Nar Bustamante, President of Nar Fine Carpentry, Inc.

When I complete a design, I place all my materials on the conference table – the cabinet door, countertop material, backsplash tile, floor sample and any other element the kitchen may have. Once I do this, what color the hardware should be becomes quite an easy decision. The shape is where I look for interest – or often lack of – depending if I want the hardware to pop or be subtle. Currently, I love modern satin or brushed brass.

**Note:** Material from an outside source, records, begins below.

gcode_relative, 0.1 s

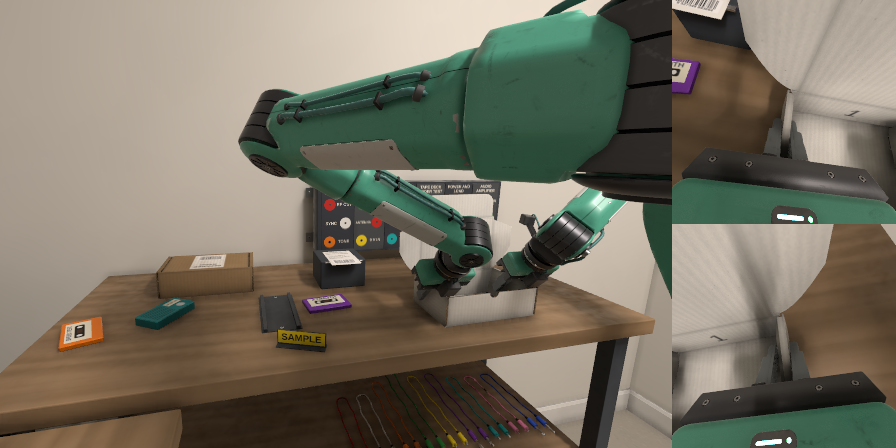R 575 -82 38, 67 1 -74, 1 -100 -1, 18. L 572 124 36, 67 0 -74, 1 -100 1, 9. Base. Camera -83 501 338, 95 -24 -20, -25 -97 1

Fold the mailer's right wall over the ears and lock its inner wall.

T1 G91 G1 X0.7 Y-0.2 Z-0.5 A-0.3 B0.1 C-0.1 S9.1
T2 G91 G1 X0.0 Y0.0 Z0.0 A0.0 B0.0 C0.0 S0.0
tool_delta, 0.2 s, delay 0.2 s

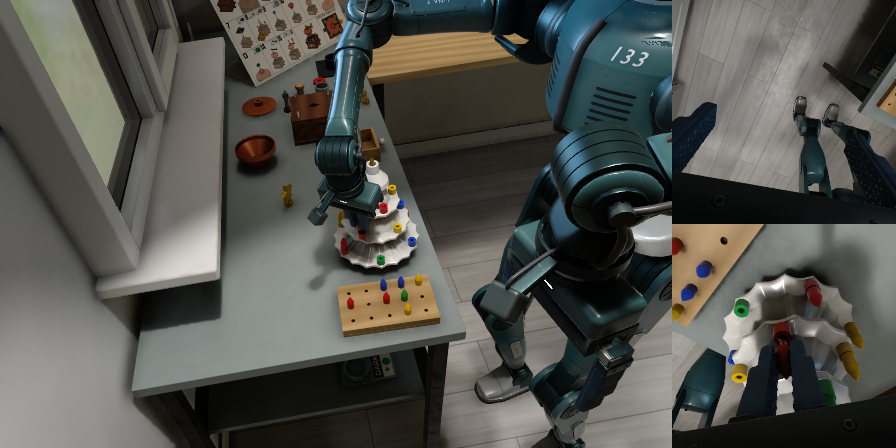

Denise Butchko, Closet Design Consultant/Marketer/Author

I have to love the way it feels.

Paul McAlary, Kitchen Designer and Kitchen Cabinet Professional

Make sure the handles you are considering have the same screw hole spread as the old handles and that the new handles or knobs cover at least everywhere the old ones covered. If you uncover previously covered paint or stain, the finish is unlikely to still match. After that, the style, shape and finish that will look best are dependent on the other finishes in the room, including appliances, faucets and even doorknobs. The style of your cabinetry, hood and countertop will also affect which hardware will look appropriate. Only after considering all these things can a sensible decision be made.

Rex G Hirst, CKD Au, Interior Designer at Let’s Talk Kitchens & Interiors

I think the choice of hardware can also help identify the period in which you want to set the kitchen. For example, you can take a Shaker door but use a modern handle, and it will clearly be modern and fit today. Alternatively, choose a brass- or nickel-finished shell handle, and you’re back in the 1900-1920s.

Anne-Marie Harvey, AKBD, Designer/Owner/Author at Fresh Kitchen & Bath Design, LLC

I would recommend checking out samples of the hardware from a dealer – or buying a few samples from a big-box store – and living with them on the cabinets to see what grows on you. It’s amazing how often people end up selecting the hardware that didn’t make an immediate impression after living with it.

Richard Terry, Kitchen Remodeling|Bathroom Remodeling|Closets Systems|Storage Solutions

Using all the great points brought up, it all depends! Good advice; another reason why a DIY’er might need some professional help.